- Eu &Fim de Semana / Valor Econômico
Otimismo com a queda do Muro de Berlim, há 30 anos, dá lugar a era de intolerância
Nos anos 80, eu sempre me sentia aliviado ao chegar à Hungria vindo da austera Tchecoslováquia ou da prisão ao ar livre que era a Romênia. Na verdade, naquele período, até mesmo identificar a Hungria como “comunista” já seria forçar a barra. Com um pé no lado ocidental e outro no oriental, o país era descrito desde meados dos anos 60 como “a barraca mais animada do acampamento”.
Por baixo do verniz, no entanto, uma polícia secreta ativa assediava, intimidava e aprisionava a oposição democrática. Esse grupo abrangente de dissidentes teve papel vital em sustentar nos anos 80 os ideais da antiga Revolução Húngara de 1956. O grupo, no entanto, basicamente formado por intelectuais e veteranos daquela revolução, não conseguia arregimentar grande apoio entre as pessoas comuns.

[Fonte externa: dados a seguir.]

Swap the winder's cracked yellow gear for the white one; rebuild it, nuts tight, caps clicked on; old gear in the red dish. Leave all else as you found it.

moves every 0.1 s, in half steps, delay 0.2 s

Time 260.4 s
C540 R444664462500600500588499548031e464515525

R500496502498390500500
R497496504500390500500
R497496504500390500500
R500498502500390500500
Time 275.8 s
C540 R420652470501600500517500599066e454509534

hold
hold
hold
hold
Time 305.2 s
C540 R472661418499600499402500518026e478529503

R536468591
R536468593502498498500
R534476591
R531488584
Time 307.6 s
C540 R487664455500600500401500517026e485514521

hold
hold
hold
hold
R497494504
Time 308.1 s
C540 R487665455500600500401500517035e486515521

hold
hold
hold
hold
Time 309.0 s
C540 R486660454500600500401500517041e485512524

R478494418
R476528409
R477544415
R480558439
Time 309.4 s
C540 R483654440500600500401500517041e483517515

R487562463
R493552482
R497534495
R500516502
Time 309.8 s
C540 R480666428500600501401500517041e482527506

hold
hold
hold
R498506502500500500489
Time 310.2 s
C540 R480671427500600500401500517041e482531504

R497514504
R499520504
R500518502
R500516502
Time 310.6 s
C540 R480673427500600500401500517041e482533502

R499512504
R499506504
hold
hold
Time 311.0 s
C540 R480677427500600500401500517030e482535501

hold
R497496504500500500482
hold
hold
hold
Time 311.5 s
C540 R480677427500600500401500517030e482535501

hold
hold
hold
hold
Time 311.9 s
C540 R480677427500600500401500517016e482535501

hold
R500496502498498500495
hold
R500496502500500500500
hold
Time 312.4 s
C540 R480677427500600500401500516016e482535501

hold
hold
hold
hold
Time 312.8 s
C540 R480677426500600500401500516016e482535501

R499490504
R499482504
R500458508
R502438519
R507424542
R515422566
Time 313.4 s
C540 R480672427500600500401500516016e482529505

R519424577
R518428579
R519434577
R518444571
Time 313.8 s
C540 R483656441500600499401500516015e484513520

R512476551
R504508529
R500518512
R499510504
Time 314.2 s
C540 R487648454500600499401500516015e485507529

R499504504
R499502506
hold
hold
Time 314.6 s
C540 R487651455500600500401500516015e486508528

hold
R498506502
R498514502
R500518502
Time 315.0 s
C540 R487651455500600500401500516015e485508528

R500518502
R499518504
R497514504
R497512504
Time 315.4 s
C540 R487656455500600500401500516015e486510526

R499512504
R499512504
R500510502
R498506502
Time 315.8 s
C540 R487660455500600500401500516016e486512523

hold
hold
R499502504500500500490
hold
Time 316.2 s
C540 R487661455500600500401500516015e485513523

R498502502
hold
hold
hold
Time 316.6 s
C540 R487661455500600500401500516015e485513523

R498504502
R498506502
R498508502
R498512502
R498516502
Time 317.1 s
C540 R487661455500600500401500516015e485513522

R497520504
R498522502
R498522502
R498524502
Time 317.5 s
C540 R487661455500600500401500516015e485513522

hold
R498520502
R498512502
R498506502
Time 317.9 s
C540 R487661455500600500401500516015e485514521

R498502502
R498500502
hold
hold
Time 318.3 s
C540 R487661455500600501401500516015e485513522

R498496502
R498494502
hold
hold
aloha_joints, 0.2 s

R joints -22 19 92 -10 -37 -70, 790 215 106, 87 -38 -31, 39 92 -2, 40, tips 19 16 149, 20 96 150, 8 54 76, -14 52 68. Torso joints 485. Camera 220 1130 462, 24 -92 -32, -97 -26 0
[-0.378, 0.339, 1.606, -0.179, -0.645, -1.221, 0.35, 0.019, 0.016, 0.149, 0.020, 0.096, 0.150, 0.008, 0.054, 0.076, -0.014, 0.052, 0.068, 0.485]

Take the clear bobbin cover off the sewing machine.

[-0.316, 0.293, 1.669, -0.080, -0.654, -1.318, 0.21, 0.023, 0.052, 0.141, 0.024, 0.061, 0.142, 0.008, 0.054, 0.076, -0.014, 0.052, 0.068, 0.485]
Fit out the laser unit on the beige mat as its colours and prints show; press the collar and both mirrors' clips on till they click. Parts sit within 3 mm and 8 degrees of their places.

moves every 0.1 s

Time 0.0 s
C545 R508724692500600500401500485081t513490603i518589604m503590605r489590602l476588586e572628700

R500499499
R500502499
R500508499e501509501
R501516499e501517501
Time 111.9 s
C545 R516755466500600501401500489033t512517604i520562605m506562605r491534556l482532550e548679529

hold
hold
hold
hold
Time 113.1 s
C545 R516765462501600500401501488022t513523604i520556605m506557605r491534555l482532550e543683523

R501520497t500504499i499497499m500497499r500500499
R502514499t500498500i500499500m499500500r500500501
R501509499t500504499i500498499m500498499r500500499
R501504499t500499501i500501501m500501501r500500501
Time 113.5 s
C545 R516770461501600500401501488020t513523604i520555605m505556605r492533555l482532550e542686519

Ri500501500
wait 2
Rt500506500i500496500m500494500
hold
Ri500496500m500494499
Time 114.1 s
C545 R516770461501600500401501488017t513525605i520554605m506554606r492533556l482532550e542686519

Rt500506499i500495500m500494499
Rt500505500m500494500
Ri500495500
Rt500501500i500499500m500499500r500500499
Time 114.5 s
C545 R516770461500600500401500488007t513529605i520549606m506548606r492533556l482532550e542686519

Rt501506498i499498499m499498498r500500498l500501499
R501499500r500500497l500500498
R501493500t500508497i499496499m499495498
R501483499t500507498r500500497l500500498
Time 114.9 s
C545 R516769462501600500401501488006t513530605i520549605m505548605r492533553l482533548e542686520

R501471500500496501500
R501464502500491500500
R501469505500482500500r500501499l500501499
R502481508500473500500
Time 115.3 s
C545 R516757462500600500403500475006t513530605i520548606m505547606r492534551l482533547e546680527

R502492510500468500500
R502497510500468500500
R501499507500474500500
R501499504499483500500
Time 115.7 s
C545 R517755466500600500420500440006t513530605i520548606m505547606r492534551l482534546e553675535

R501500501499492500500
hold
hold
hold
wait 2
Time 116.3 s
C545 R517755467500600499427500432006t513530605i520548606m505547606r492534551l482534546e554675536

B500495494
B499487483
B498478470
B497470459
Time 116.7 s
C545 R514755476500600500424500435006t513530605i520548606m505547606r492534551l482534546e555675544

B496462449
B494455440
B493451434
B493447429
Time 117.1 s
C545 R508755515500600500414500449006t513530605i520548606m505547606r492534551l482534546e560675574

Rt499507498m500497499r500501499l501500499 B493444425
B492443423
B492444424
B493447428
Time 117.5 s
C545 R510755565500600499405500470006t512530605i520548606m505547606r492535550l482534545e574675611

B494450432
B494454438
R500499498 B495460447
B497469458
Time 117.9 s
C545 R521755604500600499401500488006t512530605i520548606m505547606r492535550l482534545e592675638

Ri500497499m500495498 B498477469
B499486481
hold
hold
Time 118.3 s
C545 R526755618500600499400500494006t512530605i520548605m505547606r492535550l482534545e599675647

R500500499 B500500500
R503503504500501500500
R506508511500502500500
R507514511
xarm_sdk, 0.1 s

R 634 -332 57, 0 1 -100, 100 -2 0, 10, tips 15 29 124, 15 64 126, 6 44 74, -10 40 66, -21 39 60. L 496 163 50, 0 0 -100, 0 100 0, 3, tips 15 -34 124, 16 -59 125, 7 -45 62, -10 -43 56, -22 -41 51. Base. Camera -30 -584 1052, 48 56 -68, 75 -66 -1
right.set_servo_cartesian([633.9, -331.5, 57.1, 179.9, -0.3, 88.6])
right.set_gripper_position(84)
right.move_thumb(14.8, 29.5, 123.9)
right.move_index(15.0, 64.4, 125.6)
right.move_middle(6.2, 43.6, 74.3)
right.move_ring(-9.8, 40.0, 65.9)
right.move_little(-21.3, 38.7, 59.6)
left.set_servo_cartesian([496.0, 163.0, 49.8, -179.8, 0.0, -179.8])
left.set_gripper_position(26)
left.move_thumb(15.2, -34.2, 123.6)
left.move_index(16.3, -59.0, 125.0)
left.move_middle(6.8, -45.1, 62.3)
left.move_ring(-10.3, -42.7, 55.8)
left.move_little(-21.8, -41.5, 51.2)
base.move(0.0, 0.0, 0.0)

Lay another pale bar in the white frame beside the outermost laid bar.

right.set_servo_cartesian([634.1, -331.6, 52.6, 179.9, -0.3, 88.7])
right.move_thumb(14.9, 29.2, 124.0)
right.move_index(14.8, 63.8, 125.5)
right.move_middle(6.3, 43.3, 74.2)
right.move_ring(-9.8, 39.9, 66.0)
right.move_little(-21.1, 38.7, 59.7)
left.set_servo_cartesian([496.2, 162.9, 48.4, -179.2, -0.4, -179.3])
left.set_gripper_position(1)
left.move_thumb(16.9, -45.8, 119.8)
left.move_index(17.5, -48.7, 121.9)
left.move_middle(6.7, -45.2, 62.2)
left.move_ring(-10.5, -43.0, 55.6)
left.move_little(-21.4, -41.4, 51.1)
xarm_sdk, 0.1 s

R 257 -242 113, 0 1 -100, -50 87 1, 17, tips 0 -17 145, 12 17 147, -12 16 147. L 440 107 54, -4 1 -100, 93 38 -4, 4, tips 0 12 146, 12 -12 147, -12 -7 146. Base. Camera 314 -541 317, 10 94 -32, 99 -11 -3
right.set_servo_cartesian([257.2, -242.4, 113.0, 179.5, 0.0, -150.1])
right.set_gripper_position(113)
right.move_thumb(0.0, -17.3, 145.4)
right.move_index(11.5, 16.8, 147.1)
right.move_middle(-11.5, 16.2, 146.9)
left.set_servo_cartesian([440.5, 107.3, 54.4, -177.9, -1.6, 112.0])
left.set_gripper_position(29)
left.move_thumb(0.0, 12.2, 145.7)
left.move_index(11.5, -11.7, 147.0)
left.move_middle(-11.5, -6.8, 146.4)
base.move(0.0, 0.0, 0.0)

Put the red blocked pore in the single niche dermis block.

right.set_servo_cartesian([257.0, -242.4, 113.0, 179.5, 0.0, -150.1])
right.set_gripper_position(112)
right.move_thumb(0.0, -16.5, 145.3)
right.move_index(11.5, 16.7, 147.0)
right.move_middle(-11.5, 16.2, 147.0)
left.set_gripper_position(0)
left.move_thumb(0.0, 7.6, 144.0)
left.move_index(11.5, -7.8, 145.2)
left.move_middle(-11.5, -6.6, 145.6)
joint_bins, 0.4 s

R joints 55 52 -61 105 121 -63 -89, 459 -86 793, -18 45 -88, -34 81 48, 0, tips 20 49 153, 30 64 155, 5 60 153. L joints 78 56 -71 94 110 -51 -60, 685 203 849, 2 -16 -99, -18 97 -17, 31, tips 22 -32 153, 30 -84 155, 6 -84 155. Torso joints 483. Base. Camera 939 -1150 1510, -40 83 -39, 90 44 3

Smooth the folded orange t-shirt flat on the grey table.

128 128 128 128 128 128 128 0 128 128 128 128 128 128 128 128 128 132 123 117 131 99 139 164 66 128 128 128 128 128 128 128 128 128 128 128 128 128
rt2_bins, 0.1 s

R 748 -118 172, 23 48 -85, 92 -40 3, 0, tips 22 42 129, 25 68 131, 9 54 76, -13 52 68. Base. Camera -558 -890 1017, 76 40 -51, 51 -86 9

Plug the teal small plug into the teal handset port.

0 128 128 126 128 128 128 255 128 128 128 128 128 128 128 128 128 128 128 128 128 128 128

Mas, em 1988, emergiu uma força enérgica e radical. Esse novo grupo fez questão de apenas aceitar membros com menos de 35 anos. Os jovens tomaram as ruas sob sua liderança em números que não se viam desde 1956. Lembro deles marchando ao Orszaghaz, o prédio do Parlamento em Budapeste. Eram destemidos. Marchavam sob o estandarte do Fidesz - a Aliança dos Jovens Democratas.
À frente estava um jovem carismático e bem articulado, proclamando que a era dos comunistas estava chegando ao fim. Ele tinha um inglês excelente e durante esse período o entrevistei em algumas ocasiões para ouvir seu ponto de vista sobre o futuro: democracia multipartidária, liberdade de expressão, imprensa livre e liberdade de reunião. Ele, sem dúvida, me convenceu.
Desde então, Viktor Orbán seguiu em frente e convenceu milhões de húngaros. Só que sua mensagem mudou. Agora, o outrora fervente democrata é o inventor de um híbrido peculiar, a “democracia iliberal”. Ele é a própria personificação dos últimos 30 anos: do autoritarismo à liberdade e da liberdade de volta a um certo tipo de autoritarismo.
Atolados como estamos agora em uma nova era de nacionalismo e intolerância, é difícil conjurar a euforia e o otimismo daqueles dias de novembro de 1989, da queda do Muro de Berlim. A partir de 1991, a violência extrema do desmembramento da Iugoslávia foi um alerta inicial para as sérias dificuldades que seriam enfrentadas pela transição do comunismo ao capitalismo.
Por toda a região, os governos de dissidentes e especialistas técnicos que tomavam posse estavam completamente quebrados. A União Europeia oferecia palavras cordiais e começava a contemplar um plano de integração. A Alemanha, em especial, mas a França também, fez investimentos pesados nas economias da Europa Central.
O Ocidente, entretanto, também encorajou uma passagem rápida, e muitas vezes traumática, das economias de planejamento central para o livre mercado, uma transformação para a qual as enferrujadas instituições dos Estados comunistas não estavam preparadas. O resultado rapidamente ganhou um apelido brutalmente honesto: capitalismo gângster.
Para compreender a emergência de uma cultura de corrupção e a devastação infligida pelo crime organizado, primeiro é preciso voltar ao próprio ápice da Guerra Fria, quando comecei a visitar os países comunistas - primeiro como turista, depois como jornalista e, por alguns poucos anos inebriantes na década de 80, como ativista contrabandeando mensagens de dissidentes sitiados.